I was home with my parents and now I’m heading home to my wife and kids. It was tough hugging my parents good bye. Just as it was tough kissing Crash and Bang and DW goodnight before coming. Hopefully, we’ll be able to make a trip down with the kids this summer. I really would like to see more family and give Crash and Bang a chance to see their cousins. Crash was only 3 the last time he went (he’s turning 8 soon). Bang hasn’t been to the States, yet.

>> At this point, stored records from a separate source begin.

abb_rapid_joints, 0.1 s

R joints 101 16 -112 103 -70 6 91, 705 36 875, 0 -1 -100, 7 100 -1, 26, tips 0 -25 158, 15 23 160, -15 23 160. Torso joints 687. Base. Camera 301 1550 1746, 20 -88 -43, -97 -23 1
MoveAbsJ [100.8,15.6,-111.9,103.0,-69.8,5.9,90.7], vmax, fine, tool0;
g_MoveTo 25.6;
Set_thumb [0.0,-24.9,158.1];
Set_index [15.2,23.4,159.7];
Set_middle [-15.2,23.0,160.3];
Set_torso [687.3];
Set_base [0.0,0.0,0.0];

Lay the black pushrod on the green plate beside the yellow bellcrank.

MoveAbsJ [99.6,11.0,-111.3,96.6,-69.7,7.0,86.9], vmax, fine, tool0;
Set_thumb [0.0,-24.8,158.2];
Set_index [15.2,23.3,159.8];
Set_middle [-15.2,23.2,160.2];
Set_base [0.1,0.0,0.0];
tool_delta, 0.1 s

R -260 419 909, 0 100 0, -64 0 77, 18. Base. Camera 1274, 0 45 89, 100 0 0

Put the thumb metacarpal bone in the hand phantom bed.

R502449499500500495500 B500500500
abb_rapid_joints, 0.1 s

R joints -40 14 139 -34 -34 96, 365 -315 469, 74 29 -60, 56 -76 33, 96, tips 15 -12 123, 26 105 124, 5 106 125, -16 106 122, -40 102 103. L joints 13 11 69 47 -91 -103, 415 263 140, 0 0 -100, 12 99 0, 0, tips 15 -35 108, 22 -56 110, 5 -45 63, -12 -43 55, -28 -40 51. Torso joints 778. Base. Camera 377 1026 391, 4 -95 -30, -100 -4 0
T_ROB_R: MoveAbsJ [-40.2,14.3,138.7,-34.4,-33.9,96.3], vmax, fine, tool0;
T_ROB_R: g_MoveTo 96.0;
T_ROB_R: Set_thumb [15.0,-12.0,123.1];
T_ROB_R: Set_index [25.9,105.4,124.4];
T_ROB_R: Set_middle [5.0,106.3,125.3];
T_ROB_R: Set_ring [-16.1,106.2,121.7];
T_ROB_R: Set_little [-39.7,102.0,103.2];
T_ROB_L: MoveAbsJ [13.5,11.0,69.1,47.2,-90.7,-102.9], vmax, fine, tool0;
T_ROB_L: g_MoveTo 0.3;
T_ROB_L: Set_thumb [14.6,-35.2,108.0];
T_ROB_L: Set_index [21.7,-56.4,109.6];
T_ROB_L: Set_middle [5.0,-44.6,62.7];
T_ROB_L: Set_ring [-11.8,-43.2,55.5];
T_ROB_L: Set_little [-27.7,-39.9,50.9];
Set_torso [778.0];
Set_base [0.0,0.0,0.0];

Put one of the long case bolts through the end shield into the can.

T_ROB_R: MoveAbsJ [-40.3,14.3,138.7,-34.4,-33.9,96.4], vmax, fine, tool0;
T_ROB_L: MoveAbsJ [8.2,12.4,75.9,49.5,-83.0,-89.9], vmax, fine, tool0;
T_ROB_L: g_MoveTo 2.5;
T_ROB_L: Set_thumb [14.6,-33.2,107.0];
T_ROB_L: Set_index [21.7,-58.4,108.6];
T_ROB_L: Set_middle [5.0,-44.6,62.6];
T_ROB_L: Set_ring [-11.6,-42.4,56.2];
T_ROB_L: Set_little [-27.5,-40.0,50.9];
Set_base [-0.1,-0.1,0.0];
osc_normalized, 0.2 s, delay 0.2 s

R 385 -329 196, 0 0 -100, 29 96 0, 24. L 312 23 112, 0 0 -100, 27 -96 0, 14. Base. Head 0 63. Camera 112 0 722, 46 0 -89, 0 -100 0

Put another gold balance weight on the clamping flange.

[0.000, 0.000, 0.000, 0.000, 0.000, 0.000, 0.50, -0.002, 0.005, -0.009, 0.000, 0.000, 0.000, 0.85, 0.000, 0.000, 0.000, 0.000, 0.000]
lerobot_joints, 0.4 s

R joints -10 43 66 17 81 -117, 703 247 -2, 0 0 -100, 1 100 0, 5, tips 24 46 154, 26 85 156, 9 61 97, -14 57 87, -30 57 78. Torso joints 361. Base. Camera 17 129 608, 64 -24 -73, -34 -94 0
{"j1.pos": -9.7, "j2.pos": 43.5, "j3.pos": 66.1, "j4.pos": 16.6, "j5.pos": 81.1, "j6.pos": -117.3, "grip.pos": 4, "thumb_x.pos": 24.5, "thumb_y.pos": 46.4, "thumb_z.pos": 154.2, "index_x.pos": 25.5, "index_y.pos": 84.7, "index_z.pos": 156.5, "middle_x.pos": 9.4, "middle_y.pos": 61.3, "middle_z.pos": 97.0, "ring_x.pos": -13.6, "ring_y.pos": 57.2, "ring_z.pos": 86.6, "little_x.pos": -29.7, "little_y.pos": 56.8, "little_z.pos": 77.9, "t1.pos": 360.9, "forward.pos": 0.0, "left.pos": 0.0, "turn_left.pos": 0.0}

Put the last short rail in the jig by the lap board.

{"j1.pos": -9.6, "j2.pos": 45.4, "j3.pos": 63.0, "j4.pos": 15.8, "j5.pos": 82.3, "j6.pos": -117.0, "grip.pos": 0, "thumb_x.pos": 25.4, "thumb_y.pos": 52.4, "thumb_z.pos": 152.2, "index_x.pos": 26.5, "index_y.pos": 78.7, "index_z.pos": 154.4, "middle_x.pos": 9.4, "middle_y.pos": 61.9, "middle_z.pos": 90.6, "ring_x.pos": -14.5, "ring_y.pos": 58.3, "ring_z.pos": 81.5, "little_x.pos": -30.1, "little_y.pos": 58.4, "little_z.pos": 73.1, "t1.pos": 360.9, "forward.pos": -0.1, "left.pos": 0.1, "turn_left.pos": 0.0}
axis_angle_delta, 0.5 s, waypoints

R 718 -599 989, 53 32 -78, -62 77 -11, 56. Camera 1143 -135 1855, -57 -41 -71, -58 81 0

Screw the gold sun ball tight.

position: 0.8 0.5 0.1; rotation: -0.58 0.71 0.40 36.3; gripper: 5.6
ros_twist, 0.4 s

Thank God for technology to help us keep in touch! Facebook. Skype. Google Hangouts. We make the most of them!

The Dragonfly

It is believed by some that the dragonfly represents change and transformation. There is no greater transformation than that after one passes on. So the dragonfly has come to represent loved ones coming back to visit us. I hadn’t heard of this until there was a death in the family and one particular dragonfly hung around for 3 days. Since then, for me,  the dragonfly has come to represent those who have passed on.

Since I arrived in Florida the night before last I hadn’t seen nor thought of dragonflies until this afternoon. We were attending a beautiful service at my  grandmother’s memorial. The vocalist was incredible. She sang Wind Beneath My Wings, Baby Face (my grandmother’s favorite), and The Lord Prayer. Her voice was as clear as the skies and as strong as the Florida sun. My grandmother was a pretty strong woman, too. Her will was the way and it wasn’t easily changed.

After the service there was lunch. Just off the lunch room was enclosed porch, what could be called a sun room. I went there to see the photo of my grandmother and her urn. I look out the window and what do I see? Atop a birdfeeder lands a dragonfly. I’m not sure if it was looking at me or not, but I could have sworn it was. We stared at each other for about five seconds before it fluttered off.

Was grandma coming to see me? It seems too coincidental to be mere chance. Did I thank Grandma? Yes. Yes I did.